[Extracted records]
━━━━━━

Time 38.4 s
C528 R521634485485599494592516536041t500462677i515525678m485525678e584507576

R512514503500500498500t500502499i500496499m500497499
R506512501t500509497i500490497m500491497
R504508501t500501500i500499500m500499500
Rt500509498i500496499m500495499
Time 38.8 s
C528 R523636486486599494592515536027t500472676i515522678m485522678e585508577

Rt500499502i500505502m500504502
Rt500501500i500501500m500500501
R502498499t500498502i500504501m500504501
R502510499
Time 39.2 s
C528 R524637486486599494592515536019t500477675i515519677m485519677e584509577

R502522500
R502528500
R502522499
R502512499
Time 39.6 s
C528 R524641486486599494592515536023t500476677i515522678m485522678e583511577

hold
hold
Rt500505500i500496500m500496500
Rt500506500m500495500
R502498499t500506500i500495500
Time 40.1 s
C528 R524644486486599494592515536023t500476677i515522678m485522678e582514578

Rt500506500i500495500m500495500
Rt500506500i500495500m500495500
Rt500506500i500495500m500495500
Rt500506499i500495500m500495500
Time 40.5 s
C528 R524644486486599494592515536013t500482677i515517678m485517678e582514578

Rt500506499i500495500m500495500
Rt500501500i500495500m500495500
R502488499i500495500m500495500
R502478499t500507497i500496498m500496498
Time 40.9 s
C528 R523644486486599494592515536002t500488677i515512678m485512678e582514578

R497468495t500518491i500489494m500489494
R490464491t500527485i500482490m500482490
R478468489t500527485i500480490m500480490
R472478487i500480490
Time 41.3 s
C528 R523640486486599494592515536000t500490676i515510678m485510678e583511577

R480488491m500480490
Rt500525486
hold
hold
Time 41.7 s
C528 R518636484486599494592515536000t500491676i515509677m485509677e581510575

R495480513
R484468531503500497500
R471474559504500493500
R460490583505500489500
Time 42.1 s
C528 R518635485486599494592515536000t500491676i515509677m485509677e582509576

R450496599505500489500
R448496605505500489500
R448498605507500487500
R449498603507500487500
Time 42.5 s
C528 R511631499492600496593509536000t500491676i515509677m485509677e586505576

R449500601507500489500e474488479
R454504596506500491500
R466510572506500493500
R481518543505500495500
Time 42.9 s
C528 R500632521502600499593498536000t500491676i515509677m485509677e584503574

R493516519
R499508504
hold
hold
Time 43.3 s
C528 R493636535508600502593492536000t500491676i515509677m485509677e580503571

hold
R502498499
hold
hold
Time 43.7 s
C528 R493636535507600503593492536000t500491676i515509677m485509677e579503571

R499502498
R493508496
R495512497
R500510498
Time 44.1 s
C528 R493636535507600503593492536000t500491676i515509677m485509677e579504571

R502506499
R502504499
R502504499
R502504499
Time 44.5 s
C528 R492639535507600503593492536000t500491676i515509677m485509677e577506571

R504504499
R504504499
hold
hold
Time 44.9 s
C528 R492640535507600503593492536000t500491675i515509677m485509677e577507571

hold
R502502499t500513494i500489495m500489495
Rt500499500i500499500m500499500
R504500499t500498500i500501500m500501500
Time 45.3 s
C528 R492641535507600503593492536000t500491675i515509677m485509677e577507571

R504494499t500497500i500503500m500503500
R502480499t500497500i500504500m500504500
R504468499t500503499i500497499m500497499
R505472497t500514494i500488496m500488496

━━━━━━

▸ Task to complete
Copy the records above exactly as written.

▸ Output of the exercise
Time 38.4 s
C528 R521634485485599494592516536041t500462677i515525678m485525678e584507576

R512514503500500498500t500502499i500496499m500497499
R506512501t500509497i500490497m500491497
R504508501t500501500i500499500m500499500
Rt500509498i500496499m500495499
Time 38.8 s
C528 R523636486486599494592515536027t500472676i515522678m485522678e585508577

Rt500499502i500505502m500504502
Rt500501500i500501500m500500501
R502498499t500498502i500504501m500504501
R502510499
Time 39.2 s
C528 R524637486486599494592515536019t500477675i515519677m485519677e584509577

R502522500
R502528500
R502522499
R502512499
Time 39.6 s
C528 R524641486486599494592515536023t500476677i515522678m485522678e583511577

hold
hold
Rt500505500i500496500m500496500
Rt500506500m500495500
R502498499t500506500i500495500
Time 40.1 s
C528 R524644486486599494592515536023t500476677i515522678m485522678e582514578

Rt500506500i500495500m500495500
Rt500506500i500495500m500495500
Rt500506500i500495500m500495500
Rt500506499i500495500m500495500
Time 40.5 s
C528 R524644486486599494592515536013t500482677i515517678m485517678e582514578

Rt500506499i500495500m500495500
Rt500501500i500495500m500495500
R502488499i500495500m500495500
R502478499t500507497i500496498m500496498
Time 40.9 s
C528 R523644486486599494592515536002t500488677i515512678m485512678e582514578

R497468495t500518491i500489494m500489494
R490464491t500527485i500482490m500482490
R478468489t500527485i500480490m500480490
R472478487i500480490
Time 41.3 s
C528 R523640486486599494592515536000t500490676i515510678m485510678e583511577

R480488491m500480490
Rt500525486
hold
hold
Time 41.7 s
C528 R518636484486599494592515536000t500491676i515509677m485509677e581510575

R495480513
R484468531503500497500
R471474559504500493500
R460490583505500489500
Time 42.1 s
C528 R518635485486599494592515536000t500491676i515509677m485509677e582509576

R450496599505500489500
R448496605505500489500
R448498605507500487500
R449498603507500487500
Time 42.5 s
C528 R511631499492600496593509536000t500491676i515509677m485509677e586505576

R449500601507500489500e474488479
R454504596506500491500
R466510572506500493500
R481518543505500495500
Time 42.9 s
C528 R500632521502600499593498536000t500491676i515509677m485509677e584503574

R493516519
R499508504
hold
hold
Time 43.3 s
C528 R493636535508600502593492536000t500491676i515509677m485509677e580503571

hold
R502498499
hold
hold
Time 43.7 s
C528 R493636535507600503593492536000t500491676i515509677m485509677e579503571

R499502498
R493508496
R495512497
R500510498
Time 44.1 s
C528 R493636535507600503593492536000t500491676i515509677m485509677e579504571

R502506499
R502504499
R502504499
R502504499
Time 44.5 s
C528 R492639535507600503593492536000t500491676i515509677m485509677e577506571

R504504499
R504504499
hold
hold
Time 44.9 s
C528 R492640535507600503593492536000t500491675i515509677m485509677e577507571

hold
R502502499t500513494i500489495m500489495
Rt500499500i500499500m500499500
R504500499t500498500i500501500m500501500
Time 45.3 s
C528 R492641535507600503593492536000t500491675i515509677m485509677e577507571

R504494499t500497500i500503500m500503500
R502480499t500497500i500504500m500504500
R504468499t500503499i500497499m500497499
R505472497t500514494i500488496m500488496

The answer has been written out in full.